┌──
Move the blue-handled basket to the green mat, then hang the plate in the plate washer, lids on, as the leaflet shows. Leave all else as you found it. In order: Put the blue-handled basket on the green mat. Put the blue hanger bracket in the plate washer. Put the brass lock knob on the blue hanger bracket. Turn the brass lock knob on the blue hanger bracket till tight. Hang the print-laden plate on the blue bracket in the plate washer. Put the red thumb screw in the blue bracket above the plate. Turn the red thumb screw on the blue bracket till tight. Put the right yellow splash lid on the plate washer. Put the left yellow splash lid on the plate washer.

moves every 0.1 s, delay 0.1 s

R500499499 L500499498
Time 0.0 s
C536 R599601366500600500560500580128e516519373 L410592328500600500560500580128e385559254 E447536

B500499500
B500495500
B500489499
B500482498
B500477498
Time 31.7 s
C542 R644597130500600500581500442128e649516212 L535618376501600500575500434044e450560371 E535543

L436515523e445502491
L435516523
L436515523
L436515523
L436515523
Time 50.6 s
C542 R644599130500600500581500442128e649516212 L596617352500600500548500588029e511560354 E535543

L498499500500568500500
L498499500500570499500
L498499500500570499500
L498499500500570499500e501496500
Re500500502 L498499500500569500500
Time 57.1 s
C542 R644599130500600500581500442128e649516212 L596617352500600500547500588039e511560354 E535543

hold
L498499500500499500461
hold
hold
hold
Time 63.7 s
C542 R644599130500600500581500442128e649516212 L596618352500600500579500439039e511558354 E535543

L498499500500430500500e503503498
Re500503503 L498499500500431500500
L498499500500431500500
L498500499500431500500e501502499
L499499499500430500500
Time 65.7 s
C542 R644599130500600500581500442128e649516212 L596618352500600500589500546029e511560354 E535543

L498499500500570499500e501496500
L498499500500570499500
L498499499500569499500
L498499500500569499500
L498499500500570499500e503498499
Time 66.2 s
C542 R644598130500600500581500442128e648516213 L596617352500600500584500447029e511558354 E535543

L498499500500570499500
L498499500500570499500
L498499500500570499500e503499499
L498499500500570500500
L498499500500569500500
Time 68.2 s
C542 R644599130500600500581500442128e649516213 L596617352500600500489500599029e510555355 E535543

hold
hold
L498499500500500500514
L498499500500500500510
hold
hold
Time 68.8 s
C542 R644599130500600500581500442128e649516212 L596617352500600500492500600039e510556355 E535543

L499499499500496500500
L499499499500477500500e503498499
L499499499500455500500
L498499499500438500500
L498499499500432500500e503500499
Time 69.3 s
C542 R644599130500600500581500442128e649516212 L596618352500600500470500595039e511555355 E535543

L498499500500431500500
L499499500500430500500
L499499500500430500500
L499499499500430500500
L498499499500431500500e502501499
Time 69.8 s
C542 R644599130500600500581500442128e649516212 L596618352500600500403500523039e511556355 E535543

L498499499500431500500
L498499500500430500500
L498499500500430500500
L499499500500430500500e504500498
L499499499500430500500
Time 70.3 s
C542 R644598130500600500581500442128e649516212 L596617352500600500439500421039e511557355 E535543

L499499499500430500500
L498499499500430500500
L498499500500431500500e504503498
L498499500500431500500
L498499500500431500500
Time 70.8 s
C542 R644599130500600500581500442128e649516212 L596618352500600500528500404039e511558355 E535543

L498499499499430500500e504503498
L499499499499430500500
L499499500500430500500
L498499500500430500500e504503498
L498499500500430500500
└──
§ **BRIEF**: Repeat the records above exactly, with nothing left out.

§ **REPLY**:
Move the blue-handled basket to the green mat, then hang the plate in the plate washer, lids on, as the leaflet shows. Leave all else as you found it. In order: Put the blue-handled basket on the green mat. Put the blue hanger bracket in the plate washer. Put the brass lock knob on the blue hanger bracket. Turn the brass lock knob on the blue hanger bracket till tight. Hang the print-laden plate on the blue bracket in the plate washer. Put the red thumb screw in the blue bracket above the plate. Turn the red thumb screw on the blue bracket till tight. Put the right yellow splash lid on the plate washer. Put the left yellow splash lid on the plate washer.

moves every 0.1 s, delay 0.1 s

R500499499 L500499498
Time 0.0 s
C536 R599601366500600500560500580128e516519373 L410592328500600500560500580128e385559254 E447536

B500499500
B500495500
B500489499
B500482498
B500477498
Time 31.7 s
C542 R644597130500600500581500442128e649516212 L535618376501600500575500434044e450560371 E535543

L436515523e445502491
L435516523
L436515523
L436515523
L436515523
Time 50.6 s
C542 R644599130500600500581500442128e649516212 L596617352500600500548500588029e511560354 E535543

L498499500500568500500
L498499500500570499500
L498499500500570499500
L498499500500570499500e501496500
Re500500502 L498499500500569500500
Time 57.1 s
C542 R644599130500600500581500442128e649516212 L596617352500600500547500588039e511560354 E535543

hold
L498499500500499500461
hold
hold
hold
Time 63.7 s
C542 R644599130500600500581500442128e649516212 L596618352500600500579500439039e511558354 E535543

L498499500500430500500e503503498
Re500503503 L498499500500431500500
L498499500500431500500
L498500499500431500500e501502499
L499499499500430500500
Time 65.7 s
C542 R644599130500600500581500442128e649516212 L596618352500600500589500546029e511560354 E535543

L498499500500570499500e501496500
L498499500500570499500
L498499499500569499500
L498499500500569499500
L498499500500570499500e503498499
Time 66.2 s
C542 R644598130500600500581500442128e648516213 L596617352500600500584500447029e511558354 E535543

L498499500500570499500
L498499500500570499500
L498499500500570499500e503499499
L498499500500570500500
L498499500500569500500
Time 68.2 s
C542 R644599130500600500581500442128e649516213 L596617352500600500489500599029e510555355 E535543

hold
hold
L498499500500500500514
L498499500500500500510
hold
hold
Time 68.8 s
C542 R644599130500600500581500442128e649516212 L596617352500600500492500600039e510556355 E535543

L499499499500496500500
L499499499500477500500e503498499
L499499499500455500500
L498499499500438500500
L498499499500432500500e503500499
Time 69.3 s
C542 R644599130500600500581500442128e649516212 L596618352500600500470500595039e511555355 E535543

L498499500500431500500
L499499500500430500500
L499499500500430500500
L499499499500430500500
L498499499500431500500e502501499
Time 69.8 s
C542 R644599130500600500581500442128e649516212 L596618352500600500403500523039e511556355 E535543

L498499499500431500500
L498499500500430500500
L498499500500430500500
L499499500500430500500e504500498
L499499499500430500500
Time 70.3 s
C542 R644598130500600500581500442128e649516212 L596617352500600500439500421039e511557355 E535543

L499499499500430500500
L498499499500430500500
L498499500500431500500e504503498
L498499500500431500500
L498499500500431500500
Time 70.8 s
C542 R644599130500600500581500442128e649516212 L596618352500600500528500404039e511558355 E535543

L498499499499430500500e504503498
L499499499499430500500
L499499500500430500500
L498499500500430500500e504503498
L498499500500430500500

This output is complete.